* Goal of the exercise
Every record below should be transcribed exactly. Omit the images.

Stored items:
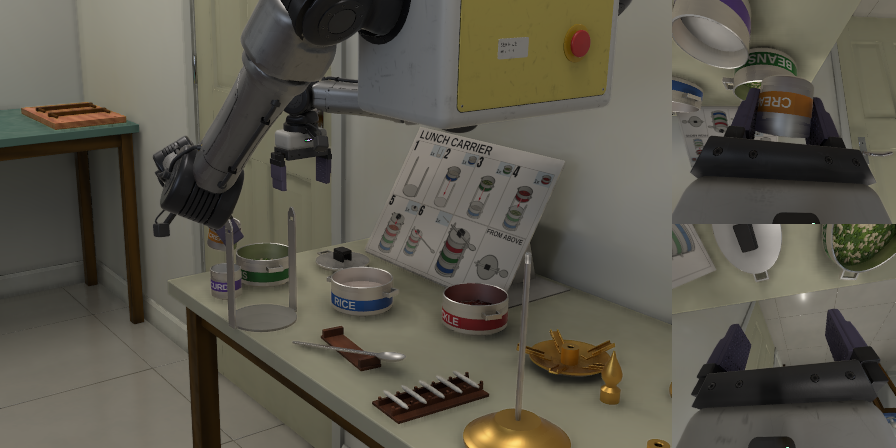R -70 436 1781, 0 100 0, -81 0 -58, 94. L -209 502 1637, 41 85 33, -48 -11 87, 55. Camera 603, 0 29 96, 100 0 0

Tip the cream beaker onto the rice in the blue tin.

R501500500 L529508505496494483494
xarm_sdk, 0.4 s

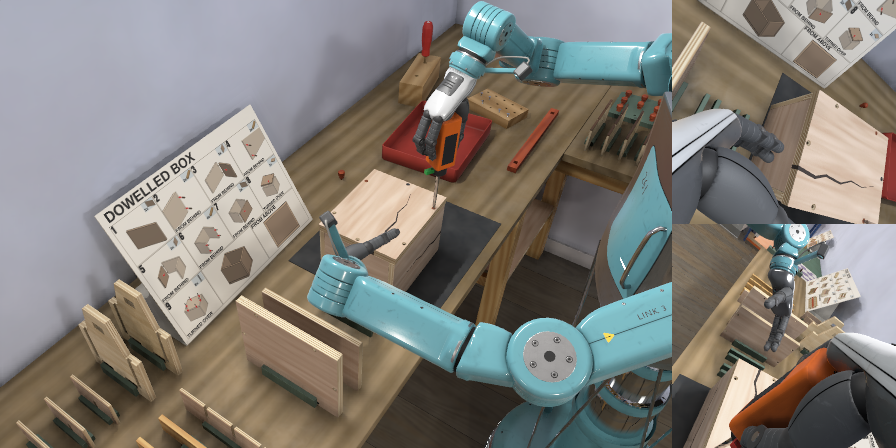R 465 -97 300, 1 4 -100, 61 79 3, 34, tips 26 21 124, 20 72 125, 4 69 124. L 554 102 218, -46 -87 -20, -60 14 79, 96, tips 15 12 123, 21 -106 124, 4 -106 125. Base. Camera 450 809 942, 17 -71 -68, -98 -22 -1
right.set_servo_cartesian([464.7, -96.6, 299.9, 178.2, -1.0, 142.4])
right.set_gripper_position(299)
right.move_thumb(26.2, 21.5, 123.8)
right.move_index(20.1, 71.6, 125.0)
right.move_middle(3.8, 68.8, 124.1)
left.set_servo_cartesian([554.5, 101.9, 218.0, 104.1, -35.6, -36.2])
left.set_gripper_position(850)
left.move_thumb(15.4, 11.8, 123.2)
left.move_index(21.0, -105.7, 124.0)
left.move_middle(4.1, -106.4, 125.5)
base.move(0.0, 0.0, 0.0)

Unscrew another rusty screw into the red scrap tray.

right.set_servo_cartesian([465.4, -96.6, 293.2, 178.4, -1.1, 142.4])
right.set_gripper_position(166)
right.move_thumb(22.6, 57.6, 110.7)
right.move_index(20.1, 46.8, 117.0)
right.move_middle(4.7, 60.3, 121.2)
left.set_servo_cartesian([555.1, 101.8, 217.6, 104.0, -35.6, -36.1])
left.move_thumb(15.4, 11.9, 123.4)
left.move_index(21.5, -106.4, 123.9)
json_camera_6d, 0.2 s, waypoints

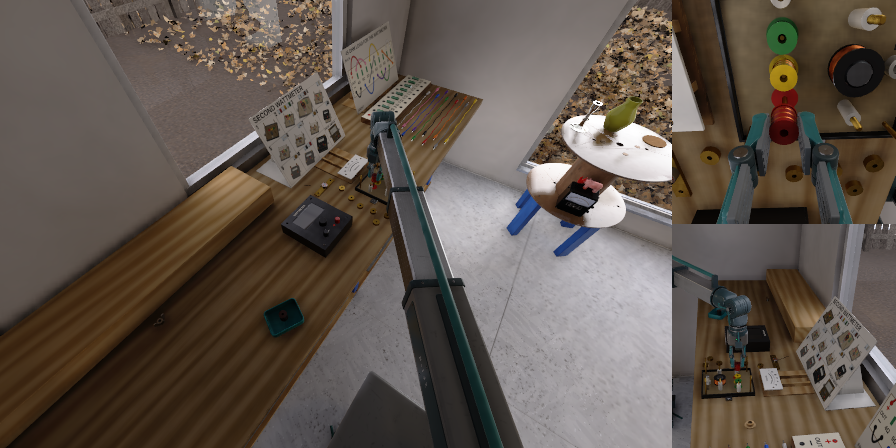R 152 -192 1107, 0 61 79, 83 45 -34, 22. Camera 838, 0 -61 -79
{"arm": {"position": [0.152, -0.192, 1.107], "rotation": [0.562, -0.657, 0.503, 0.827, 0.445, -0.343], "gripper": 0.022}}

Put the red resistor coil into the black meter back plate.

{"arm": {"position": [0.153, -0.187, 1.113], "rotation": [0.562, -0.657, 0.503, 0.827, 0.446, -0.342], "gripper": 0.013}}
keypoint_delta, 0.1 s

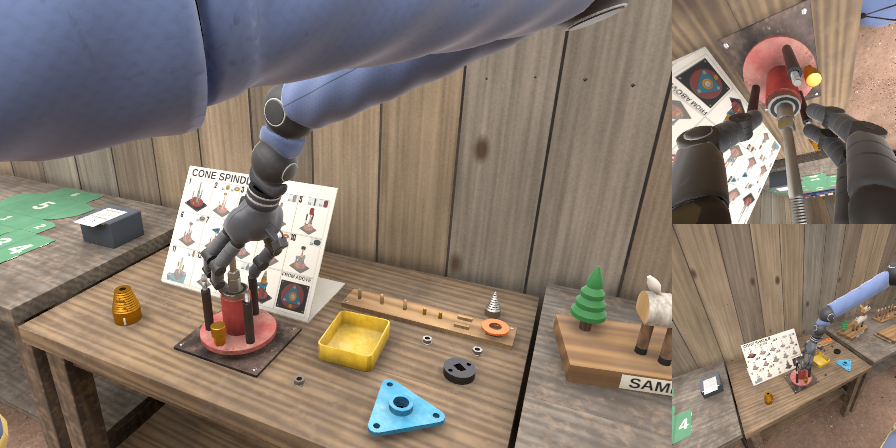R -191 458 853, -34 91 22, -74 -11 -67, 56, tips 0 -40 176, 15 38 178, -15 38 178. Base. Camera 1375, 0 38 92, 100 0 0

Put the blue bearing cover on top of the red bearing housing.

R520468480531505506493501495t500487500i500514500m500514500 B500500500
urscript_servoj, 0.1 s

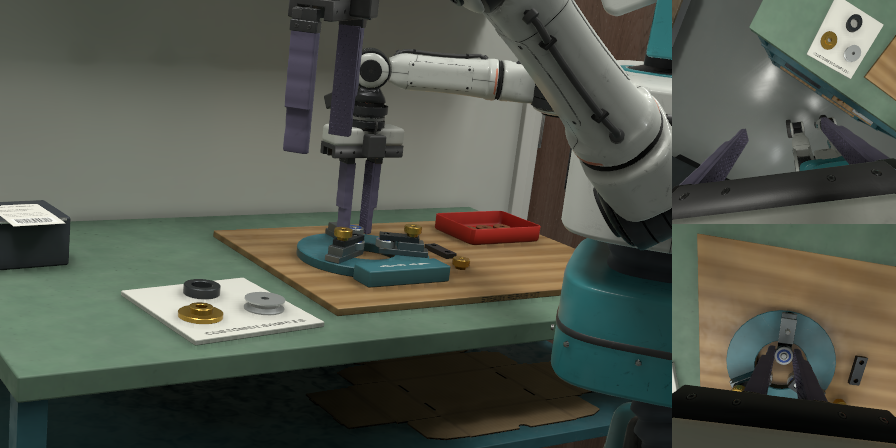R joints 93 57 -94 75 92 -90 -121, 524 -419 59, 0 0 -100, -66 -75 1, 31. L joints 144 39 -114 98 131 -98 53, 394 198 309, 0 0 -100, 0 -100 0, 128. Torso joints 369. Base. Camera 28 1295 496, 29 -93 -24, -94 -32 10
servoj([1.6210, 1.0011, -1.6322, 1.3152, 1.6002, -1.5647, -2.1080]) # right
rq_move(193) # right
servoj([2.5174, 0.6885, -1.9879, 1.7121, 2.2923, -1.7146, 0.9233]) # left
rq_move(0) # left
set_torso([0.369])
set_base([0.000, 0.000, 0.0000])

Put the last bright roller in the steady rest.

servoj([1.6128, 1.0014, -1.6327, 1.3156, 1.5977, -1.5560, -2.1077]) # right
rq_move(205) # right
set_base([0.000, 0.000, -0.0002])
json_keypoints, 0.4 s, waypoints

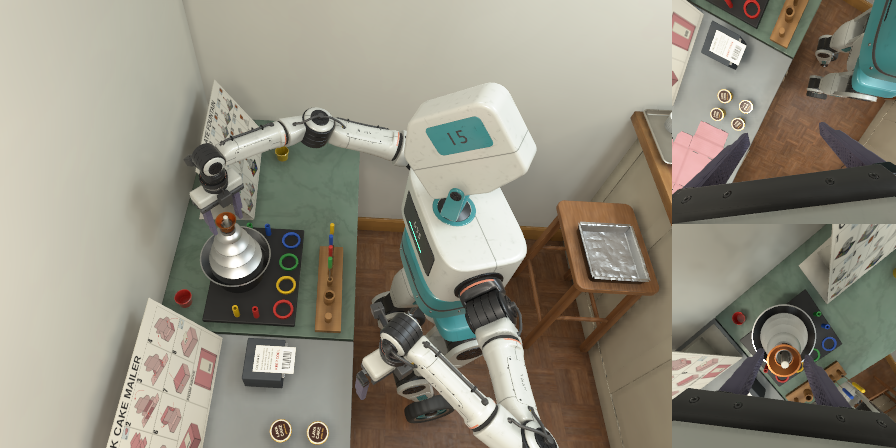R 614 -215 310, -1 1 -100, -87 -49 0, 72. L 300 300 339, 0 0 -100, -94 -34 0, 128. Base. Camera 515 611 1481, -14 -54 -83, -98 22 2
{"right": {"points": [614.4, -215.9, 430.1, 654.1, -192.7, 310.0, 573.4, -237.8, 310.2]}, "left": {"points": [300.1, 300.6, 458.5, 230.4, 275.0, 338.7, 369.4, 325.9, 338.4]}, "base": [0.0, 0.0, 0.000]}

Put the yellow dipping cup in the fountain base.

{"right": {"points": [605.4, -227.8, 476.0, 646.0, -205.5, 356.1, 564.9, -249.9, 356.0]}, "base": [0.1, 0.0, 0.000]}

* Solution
R -70 436 1781, 0 100 0, -81 0 -58, 94. L -209 502 1637, 41 85 33, -48 -11 87, 55. Camera 603, 0 29 96, 100 0 0

Tip the cream beaker onto the rice in the blue tin.

R501500500 L529508505496494483494
xarm_sdk, 0.4 s

R 465 -97 300, 1 4 -100, 61 79 3, 34, tips 26 21 124, 20 72 125, 4 69 124. L 554 102 218, -46 -87 -20, -60 14 79, 96, tips 15 12 123, 21 -106 124, 4 -106 125. Base. Camera 450 809 942, 17 -71 -68, -98 -22 -1
right.set_servo_cartesian([464.7, -96.6, 299.9, 178.2, -1.0, 142.4])
right.set_gripper_position(299)
right.move_thumb(26.2, 21.5, 123.8)
right.move_index(20.1, 71.6, 125.0)
right.move_middle(3.8, 68.8, 124.1)
left.set_servo_cartesian([554.5, 101.9, 218.0, 104.1, -35.6, -36.2])
left.set_gripper_position(850)
left.move_thumb(15.4, 11.8, 123.2)
left.move_index(21.0, -105.7, 124.0)
left.move_middle(4.1, -106.4, 125.5)
base.move(0.0, 0.0, 0.0)

Unscrew another rusty screw into the red scrap tray.

right.set_servo_cartesian([465.4, -96.6, 293.2, 178.4, -1.1, 142.4])
right.set_gripper_position(166)
right.move_thumb(22.6, 57.6, 110.7)
right.move_index(20.1, 46.8, 117.0)
right.move_middle(4.7, 60.3, 121.2)
left.set_servo_cartesian([555.1, 101.8, 217.6, 104.0, -35.6, -36.1])
left.move_thumb(15.4, 11.9, 123.4)
left.move_index(21.5, -106.4, 123.9)
json_camera_6d, 0.2 s, waypoints

R 152 -192 1107, 0 61 79, 83 45 -34, 22. Camera 838, 0 -61 -79
{"arm": {"position": [0.152, -0.192, 1.107], "rotation": [0.562, -0.657, 0.503, 0.827, 0.445, -0.343], "gripper": 0.022}}

Put the red resistor coil into the black meter back plate.

{"arm": {"position": [0.153, -0.187, 1.113], "rotation": [0.562, -0.657, 0.503, 0.827, 0.446, -0.342], "gripper": 0.013}}
keypoint_delta, 0.1 s

R -191 458 853, -34 91 22, -74 -11 -67, 56, tips 0 -40 176, 15 38 178, -15 38 178. Base. Camera 1375, 0 38 92, 100 0 0

Put the blue bearing cover on top of the red bearing housing.

R520468480531505506493501495t500487500i500514500m500514500 B500500500
urscript_servoj, 0.1 s

R joints 93 57 -94 75 92 -90 -121, 524 -419 59, 0 0 -100, -66 -75 1, 31. L joints 144 39 -114 98 131 -98 53, 394 198 309, 0 0 -100, 0 -100 0, 128. Torso joints 369. Base. Camera 28 1295 496, 29 -93 -24, -94 -32 10
servoj([1.6210, 1.0011, -1.6322, 1.3152, 1.6002, -1.5647, -2.1080]) # right
rq_move(193) # right
servoj([2.5174, 0.6885, -1.9879, 1.7121, 2.2923, -1.7146, 0.9233]) # left
rq_move(0) # left
set_torso([0.369])
set_base([0.000, 0.000, 0.0000])

Put the last bright roller in the steady rest.

servoj([1.6128, 1.0014, -1.6327, 1.3156, 1.5977, -1.5560, -2.1077]) # right
rq_move(205) # right
set_base([0.000, 0.000, -0.0002])
json_keypoints, 0.4 s, waypoints

R 614 -215 310, -1 1 -100, -87 -49 0, 72. L 300 300 339, 0 0 -100, -94 -34 0, 128. Base. Camera 515 611 1481, -14 -54 -83, -98 22 2
{"right": {"points": [614.4, -215.9, 430.1, 654.1, -192.7, 310.0, 573.4, -237.8, 310.2]}, "left": {"points": [300.1, 300.6, 458.5, 230.4, 275.0, 338.7, 369.4, 325.9, 338.4]}, "base": [0.0, 0.0, 0.000]}

Put the yellow dipping cup in the fountain base.

{"right": {"points": [605.4, -227.8, 476.0, 646.0, -205.5, 356.1, 564.9, -249.9, 356.0]}, "base": [0.1, 0.0, 0.000]}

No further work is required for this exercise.